Though no one has ordered a psych consult, Hal takes it upon himself to interview Jeff, who is recovering from his second plane crash, and tells Jeff that he has suicidal tendencies. Jeff responds by beaning Hal on the head with a crystal ball, and I am not kidding, which makes me think Hal may have a point. And now Hal is insisting Clare stay away from Jeff—but she goes to his room to tell him to stop making empty promises to her lonely little niece. Instead Jeff turns the tables and asks Clare about her own empty promises to Tracy, whom she is considering abandoning to strangers when she marries Hal. Jeff then suggests that he could get Tracy some work in TV commercials so Clare could afford to hire a nanny to look after Tracy while she’s at work. Despite herself, Clare starts to think this Jeff guy isn’t so bad …

Especially after her next date with Hal, when he says he’s arranged the adoption for Tracy that Care had not even agreed to, that he’s taken a job in the Midwest and Clare can come too, get a job, and undergo psychoanalysis—and when she’s cured of her “neurotic attachment to her little niece,” they can be married.

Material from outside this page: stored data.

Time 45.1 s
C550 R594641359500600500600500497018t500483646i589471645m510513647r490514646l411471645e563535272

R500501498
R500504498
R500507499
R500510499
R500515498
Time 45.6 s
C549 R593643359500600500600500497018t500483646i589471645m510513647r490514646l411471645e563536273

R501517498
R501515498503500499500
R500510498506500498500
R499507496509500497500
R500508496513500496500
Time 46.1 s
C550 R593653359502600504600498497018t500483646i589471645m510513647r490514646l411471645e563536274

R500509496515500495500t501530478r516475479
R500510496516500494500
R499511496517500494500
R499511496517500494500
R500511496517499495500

Clare rightly calls Hal “a smug, self-centered, swollen-headed creep”—but it that the end of the engagement? Heck, no! It’s not even the end of the date! She lets Hal drive her home, but “there were not let’s-kiss-and-make-up embraces,” which teaches Hal to be a better person.

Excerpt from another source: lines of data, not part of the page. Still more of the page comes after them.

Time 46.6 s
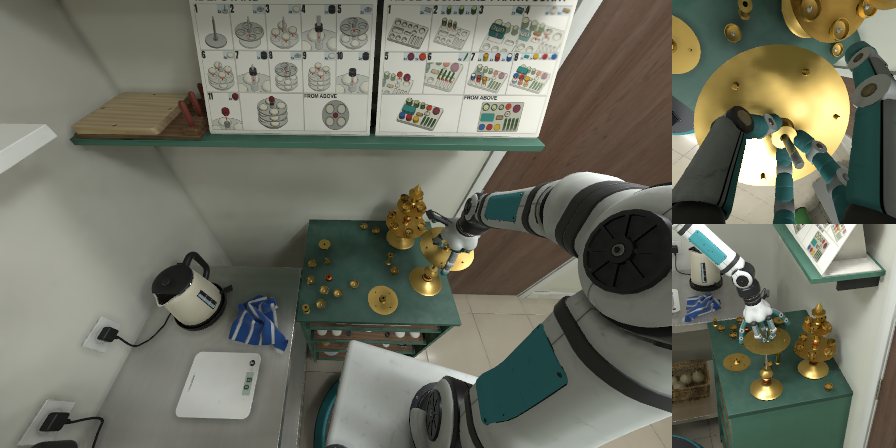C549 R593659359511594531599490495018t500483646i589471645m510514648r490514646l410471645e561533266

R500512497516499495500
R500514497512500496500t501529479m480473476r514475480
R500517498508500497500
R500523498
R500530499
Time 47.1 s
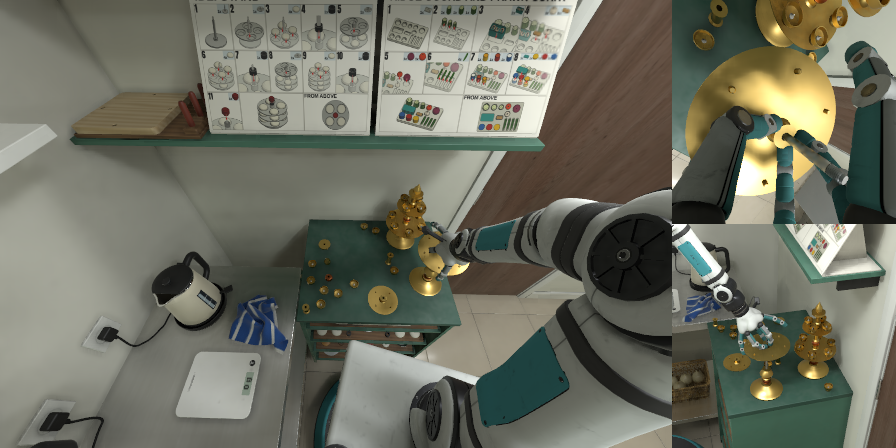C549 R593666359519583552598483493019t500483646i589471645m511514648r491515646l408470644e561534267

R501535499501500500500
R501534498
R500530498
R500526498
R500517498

Or maybe not, because before long, we are questioning Hal’s sanity—and you knew we would. “He ranted and raved; he paced the floor and pounded his fists on the semi-circular metal desk. His face thinned; his cheeks turned a purplish hue.” And we’re only on page 72. There’s still a lot of plot to get through, such as Larry’s very alarming pass at his sister Clare, his decision to take Tracy back and make a lot of money off her impending TV career, Hal’s idea to kidnap Tracy with Jeff’s help, Clare and Tracy’s several appearances on Jeff’s show, including one in which Jeff proposes to Clare on air. In the end, there’s a big showdown in which Tracy is shot “just a fraction above her heart,” and though the injury is described as “just a flesh wound,” but she really whacked her head when she fell down and has been in a coma and on the critical list for a week, and “almost didn’t make it.” Nevermind about gunshot wounds; it’s those bumps on the head that will really kill you.

So many elements of this story are the usual tricks from author Florence Stonebraker’s repertoire: the psycho (Nurse Under Fire, The Nurse from Alaska, and of course Psychiatric Nurse), the unwanted yet fiercely fought-over child (The Nurse from Alaska, Runaway Nurse), the adopted daughter (Ozark Nurse). There is none of the gorgeous writing that she can be capable of (run, do not walk, to find City Doctor and Doctor by Day), and here she’s developed an annoying habit of dropping the quotation marks halfway through a quote and paraphrasing the remainder of the remarks. The characters are not particularly likeable, as Clare is a pathetic pushover who on one hand claims, “I can take care of myself,” but on the other can’t figure out that Hal is a horrible person. Even Jeff, the supposed love interest, is far too arrogant and pushy, telling Clare within minutes of their first meeting that he looked into the crystal ball and “this girl appeared in the crystal, plain as anything. And she had big, beautiful, golden eyes, exactly like yours. Now what do you make of that, sweetheart?” His on-air proposal to Clare screams of an overly controlling stalker, and his attentions to Tracy are too much to be anything but disturbing. This is actually the worst-rated Stonebraker novel of the 16 of her books I’ve read. If you’ve got others on your shelf, don’t bother pick up this one—not even the cover is worth looking at.